First of all notice that since $$345y^2$$ is divisible by 15, we can drop it (this term won't affect the remainder).

The question becomes: is $$x^{16}-y^8$$ divisible by 15?

(1) $$x$$ is a multiple of 25, and $$y$$ is a multiple of 20. Now, both $$x$$ and $$y$$ could be multiples of 15 as well (eg $$x=25*15$$ and $$y=20*15$$) and in this case $$x^{16}-y^8=15*(...)$$ will be divisible by 15 OR one could be multiple of 15 and another not (e.g. $$x=25*15$$ and $$y=20$$) and in this case $$x^{16}-y^8$$ won't be divisible by 15 (as we cannot factor out 15 from $$x^{16}-y^8$$). Not sufficient.

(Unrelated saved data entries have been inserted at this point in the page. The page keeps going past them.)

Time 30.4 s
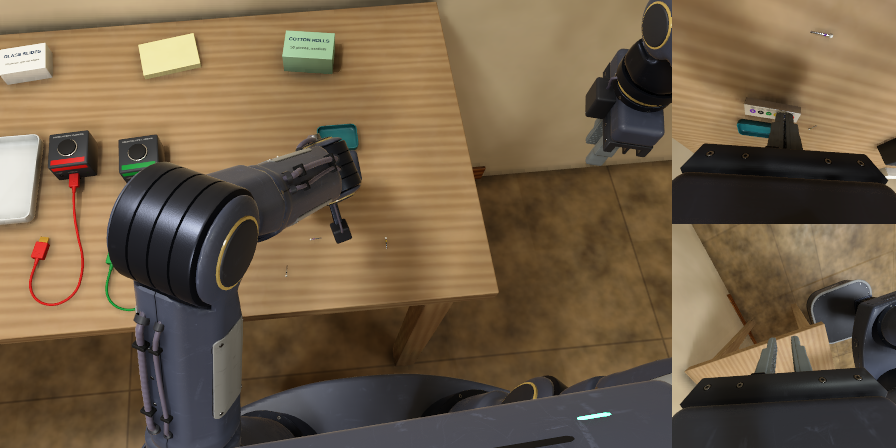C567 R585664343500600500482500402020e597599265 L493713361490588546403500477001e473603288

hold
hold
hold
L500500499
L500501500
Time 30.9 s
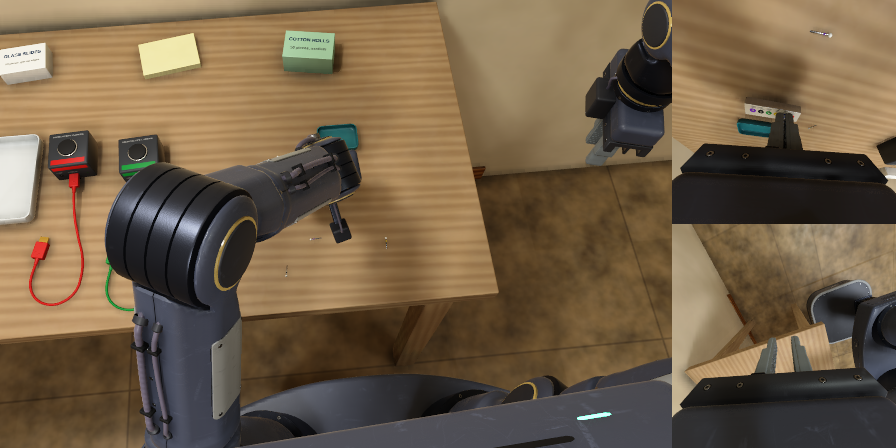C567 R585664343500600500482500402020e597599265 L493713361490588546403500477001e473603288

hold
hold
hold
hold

(2) $$y = x^2$$. Substitute $$y$$ with $$x^2$$: $$x^{16}-y^8=x^{16}-(x^2)^8=x^{16}-x^{16}=0$$. 0 is divisible by 15 (zero is divisible by every integer except zero itself). Sufficient.

Notes for statement (1):

If integers $$a$$ and $$b$$ are both multiples of some integer $$k \gt 1$$ (divisible by $$k$$), then their sum and difference will also be a multiple of $$k$$ (divisible by $$k$$):

Example: $$a=6$$ and $$b=9$$, both divisible by 3: $$a+b=15$$ and $$a-b=-3$$, again both divisible by 3.

If out of integers $$a$$ and $$b$$ one is a multiple of some integer $$k \gt 1$$ and another is not, then their sum and difference will NOT be a multiple of $$k$$ (divisible by $$k$$):

Example: $$a=6$$, divisible by 3 and $$b=5$$, not divisible by 3: $$a+b=11$$ and $$a-b=1$$, neither is divisible by 3.

If integers $$a$$ and $$b$$ both are NOT multiples of some integer $$k \gt 1$$ (divisible by $$k$$), then their sum and difference may or may not be a multiple of $$k$$ (divisible by $$k$$):

Example: $$a=5$$ and $$b=4$$, neither is divisible by 3: $$a+b=9$$, is divisible by 3 and $$a-b=1$$, is not divisible by 3

OR: $$a=6$$ and $$b=3$$, neither is divisible by 5: $$a+b=9$$ and $$a-b=3$$, neither is divisible by 5

OR: $$a=2$$ and $$b=2$$, neither is divisible by 4: $$a+b=4$$ and $$a-b=0$$, both are divisible by 4.

So according to above info that $$x$$ is a multiple of 25, and $$y$$ is a multiple of 20 tells us nothing whether $$x^{16}-y^8$$ is divisible by 15.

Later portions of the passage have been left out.